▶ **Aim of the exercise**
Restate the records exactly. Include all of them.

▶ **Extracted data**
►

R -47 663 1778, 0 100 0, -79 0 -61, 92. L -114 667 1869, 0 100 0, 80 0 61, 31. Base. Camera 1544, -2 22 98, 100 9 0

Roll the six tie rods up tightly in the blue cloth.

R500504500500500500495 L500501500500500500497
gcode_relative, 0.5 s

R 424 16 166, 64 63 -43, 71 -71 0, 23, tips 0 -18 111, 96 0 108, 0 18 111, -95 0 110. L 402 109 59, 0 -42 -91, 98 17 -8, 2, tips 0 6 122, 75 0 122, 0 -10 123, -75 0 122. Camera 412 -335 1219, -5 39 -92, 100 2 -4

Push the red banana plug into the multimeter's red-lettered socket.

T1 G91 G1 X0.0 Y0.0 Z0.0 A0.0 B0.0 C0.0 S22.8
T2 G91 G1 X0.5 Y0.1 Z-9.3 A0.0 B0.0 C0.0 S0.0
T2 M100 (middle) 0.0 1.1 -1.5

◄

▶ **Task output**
R -47 663 1778, 0 100 0, -79 0 -61, 92. L -114 667 1869, 0 100 0, 80 0 61, 31. Base. Camera 1544, -2 22 98, 100 9 0

Roll the six tie rods up tightly in the blue cloth.

R500504500500500500495 L500501500500500500497
gcode_relative, 0.5 s

R 424 16 166, 64 63 -43, 71 -71 0, 23, tips 0 -18 111, 96 0 108, 0 18 111, -95 0 110. L 402 109 59, 0 -42 -91, 98 17 -8, 2, tips 0 6 122, 75 0 122, 0 -10 123, -75 0 122. Camera 412 -335 1219, -5 39 -92, 100 2 -4

Push the red banana plug into the multimeter's red-lettered socket.

T1 G91 G1 X0.0 Y0.0 Z0.0 A0.0 B0.0 C0.0 S22.8
T2 G91 G1 X0.5 Y0.1 Z-9.3 A0.0 B0.0 C0.0 S0.0
T2 M100 (middle) 0.0 1.1 -1.5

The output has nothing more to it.